Страница 2 из 10
Денис наперечёт знал все эти штучки. Сейчас родители будут сидеть тужиться, загадочно улыбаться и перемигиваться друг с другом, как парочка влюблённых девятиклассников из коррекционного класса, а потом, стоит заговорить одному, второй тут же начнёт перебивать, спорить и доказывать что-то своё, а там и до скандала рукой подать… А ведь им обоим, он быстро прикинул в уме, уже скоро по пятьдесят… И как их самих не тошнит от всего этого? Он показательно и протяжно вздохнул, давая понять, что пора бы и приступить к сути. Отец откашлялся, сделал большой глоток вина из бокала и заговорил, без конца поглядывая на мать:
– В общем, это, – хрипло начал он, – мы с матерью решили…

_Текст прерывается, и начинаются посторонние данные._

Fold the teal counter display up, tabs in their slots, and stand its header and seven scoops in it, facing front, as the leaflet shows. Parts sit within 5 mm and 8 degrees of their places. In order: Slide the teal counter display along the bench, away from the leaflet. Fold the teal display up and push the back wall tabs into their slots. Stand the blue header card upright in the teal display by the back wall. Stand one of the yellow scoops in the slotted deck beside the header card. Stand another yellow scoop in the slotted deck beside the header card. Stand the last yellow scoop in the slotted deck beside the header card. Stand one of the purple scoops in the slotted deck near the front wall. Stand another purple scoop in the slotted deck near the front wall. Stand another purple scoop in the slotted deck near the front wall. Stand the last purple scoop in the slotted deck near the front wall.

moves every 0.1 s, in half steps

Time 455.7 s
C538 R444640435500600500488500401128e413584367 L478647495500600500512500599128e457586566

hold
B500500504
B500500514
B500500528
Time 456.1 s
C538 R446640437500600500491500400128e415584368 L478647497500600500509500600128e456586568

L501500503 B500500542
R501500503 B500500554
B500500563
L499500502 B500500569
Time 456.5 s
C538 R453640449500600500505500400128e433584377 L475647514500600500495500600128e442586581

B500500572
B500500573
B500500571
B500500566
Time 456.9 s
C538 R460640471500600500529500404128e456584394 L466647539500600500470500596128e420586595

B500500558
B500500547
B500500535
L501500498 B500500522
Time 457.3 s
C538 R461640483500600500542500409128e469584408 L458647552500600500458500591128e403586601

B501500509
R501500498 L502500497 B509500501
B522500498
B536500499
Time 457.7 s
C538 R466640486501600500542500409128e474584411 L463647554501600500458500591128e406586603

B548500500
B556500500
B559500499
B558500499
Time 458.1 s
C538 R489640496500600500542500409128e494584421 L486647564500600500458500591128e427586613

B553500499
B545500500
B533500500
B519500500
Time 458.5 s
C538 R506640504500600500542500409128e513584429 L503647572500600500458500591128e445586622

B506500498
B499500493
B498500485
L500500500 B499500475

– Ну что ты мямлишь, ей-богу, – зарумянилась мать, – мы, дети, решили снова пожениться…
– Ты прямо, как обухом, – покачал головой отец и допил вино в два длинных глотка.

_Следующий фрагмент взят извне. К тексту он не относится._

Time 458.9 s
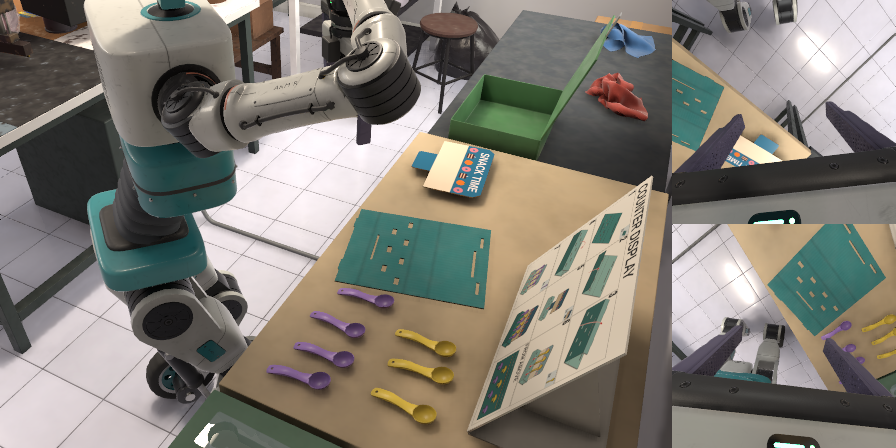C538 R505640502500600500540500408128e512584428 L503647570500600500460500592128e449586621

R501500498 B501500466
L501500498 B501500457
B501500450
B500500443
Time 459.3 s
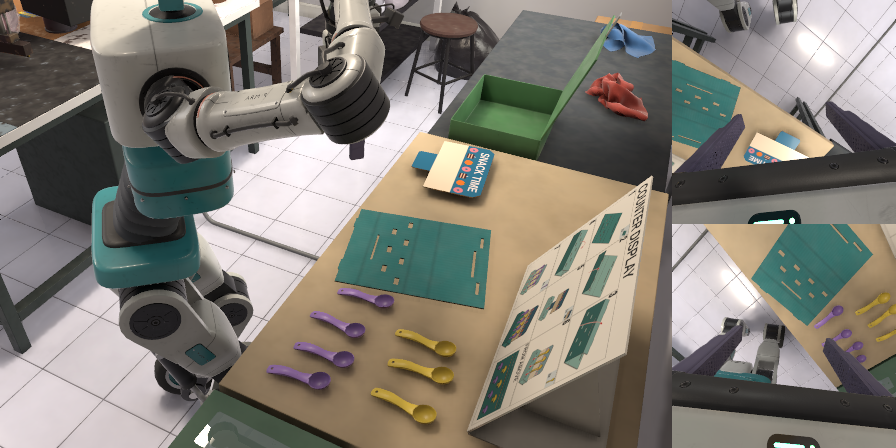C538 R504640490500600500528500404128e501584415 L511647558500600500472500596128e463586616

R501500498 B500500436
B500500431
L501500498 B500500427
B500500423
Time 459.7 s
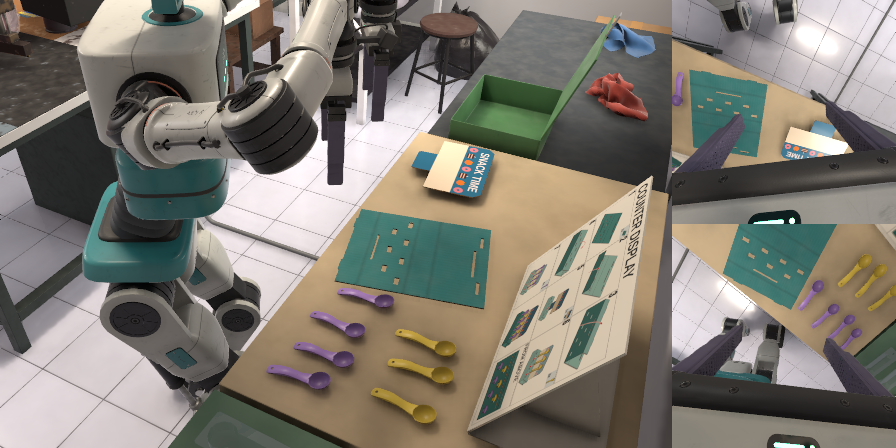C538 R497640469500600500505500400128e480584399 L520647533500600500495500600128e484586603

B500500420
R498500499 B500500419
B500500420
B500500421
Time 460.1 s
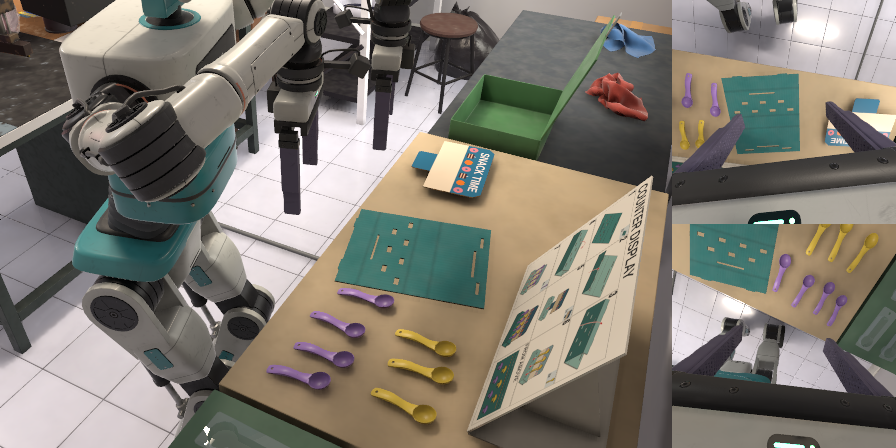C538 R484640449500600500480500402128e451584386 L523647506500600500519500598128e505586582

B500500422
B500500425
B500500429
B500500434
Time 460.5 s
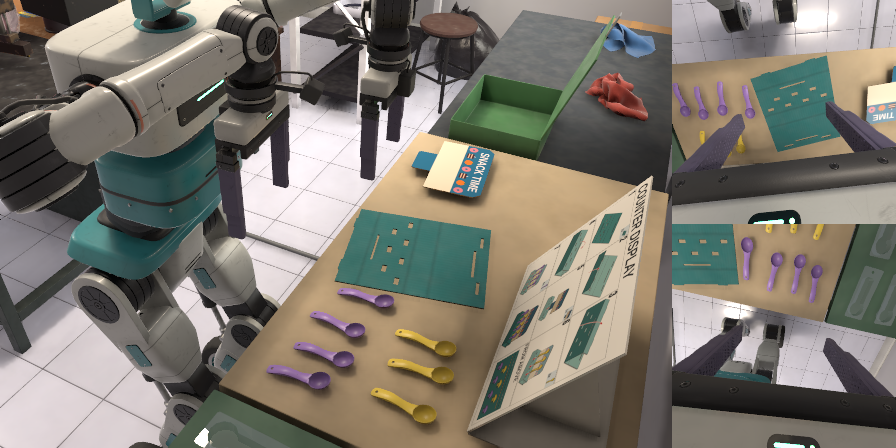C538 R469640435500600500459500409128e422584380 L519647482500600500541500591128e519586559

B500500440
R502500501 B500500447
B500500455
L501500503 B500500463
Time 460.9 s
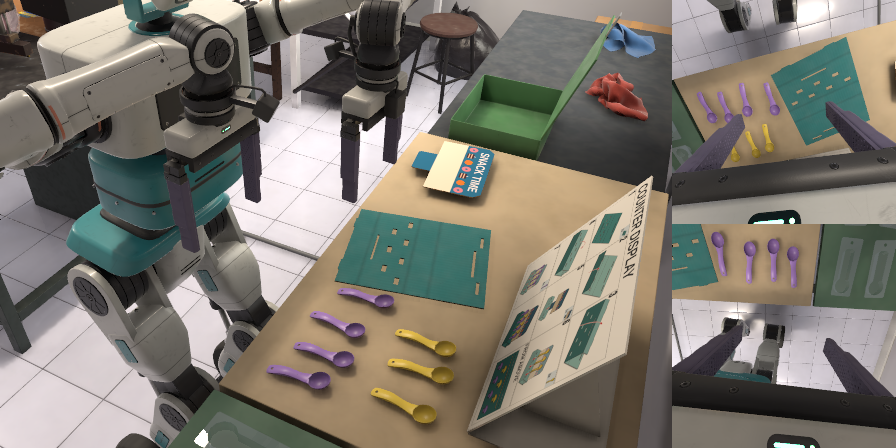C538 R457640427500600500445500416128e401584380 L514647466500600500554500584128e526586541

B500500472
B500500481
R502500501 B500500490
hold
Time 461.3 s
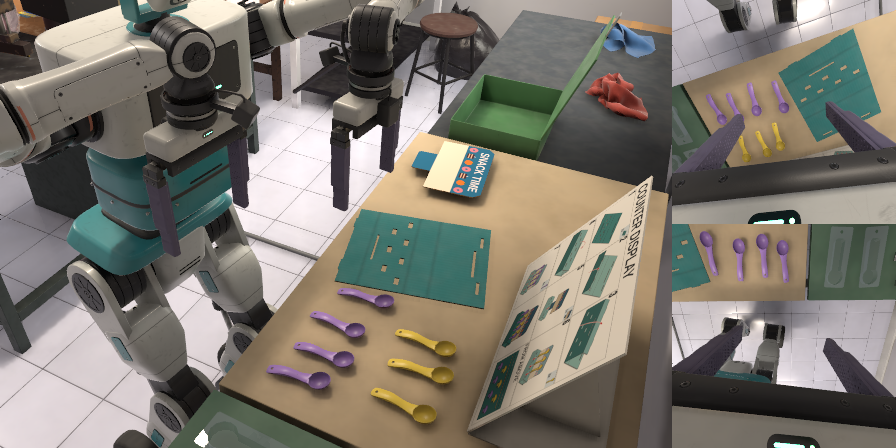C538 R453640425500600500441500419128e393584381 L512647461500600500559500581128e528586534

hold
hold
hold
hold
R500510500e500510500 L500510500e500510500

Дина закашлялась и потянулась за салфеткой. Её брат сначала застыл на месте, а затем стал беззвучно смеяться, вздрагивая плечами и вопросительно глядя на родителей.
– Серьёзно?! – сумел сквозь душивший его смех выдавить он.
– Ну а чё, – нахмурив брови, отозвался отец, – мы уж, как говорится, покуролесили достаточно, нагулялись оба точно… Он с неудовольствием посмотрел сначала на сына, заходящегося в безмолвном, и от этого особенно обидном хохоте, а затем на всё ещё странно покашливающую дочь. Что-то шло не совсем так, как он себе представлял, а что именно сказать было трудно. Но не запретишь же собственным детям кашлять или смеяться, тем более что они сами так настаивали на встрече.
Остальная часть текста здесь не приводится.